ON THE HORIZON: Methylene blue, a drug in development for AD, inhibits the aggregation of tau protein, so it may help patients with Pick’s disease. Another tau aggregation inhibitor known as AL-108, or davunetide, is in clinical trials, and may soon become the first tau-active drug available in the U.S. TDP-43, the offending protein in other forms of FTD, was discovered only three years ago, leaving little time for the development of effective treatments.
DESCRIPTION: Since this dementia results from several small strokes, and strokes can affect any part of the brain, the symptoms of vascular can vary widely. However, they usually include declines in problem-solving ability, memory, and socially appropriate behavior.
CAUSE: Vascular dementia is believed to result from damage to brain cells caused by lack of oxygen when the blood supply is cut during a series of mild strokes. However, one study of 1,000 brains from demented patients who had died found only six that had pure vascular dementia, with the slow progression typical of the disorder. The rest also had another form of dementia.
TYPICAL CASE: To be diagnosed with vascular dementia, a patient must show evidence of a stroke in a location that could affect cognition, and cognitive problems must develop within three to six months of the stroke. A patient who meets these criteria may develop memory problems and have trouble speaking coherently or understanding the speech of others. They may also develop motor difficulties that prevent them from dressing themselves.

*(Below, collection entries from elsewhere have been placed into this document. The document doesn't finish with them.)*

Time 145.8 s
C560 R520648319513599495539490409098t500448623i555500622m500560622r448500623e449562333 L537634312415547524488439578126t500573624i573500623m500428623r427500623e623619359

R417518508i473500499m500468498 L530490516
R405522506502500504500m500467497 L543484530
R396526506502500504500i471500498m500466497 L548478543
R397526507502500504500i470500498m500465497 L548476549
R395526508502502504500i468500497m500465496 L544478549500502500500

TREATMENT: The first goal is to reduce stroke risk by improving cardiovascular health. Statins may be prescribed to lower cholesterol, anti-hypertensives to lower blood pressure, and omega-3 pills to improve triglyceride levels. Low-dose aspirin may be prescribed to inhibit the clotting of the blood, and patients may be urged to give up smoking and drinking and reduce stress.
ON THE HORIZON: Damage from strokes cannot be reversed, but the brain can compensate for some deficits. Physical therapy designed to stimulate brain plasticity may provide some help.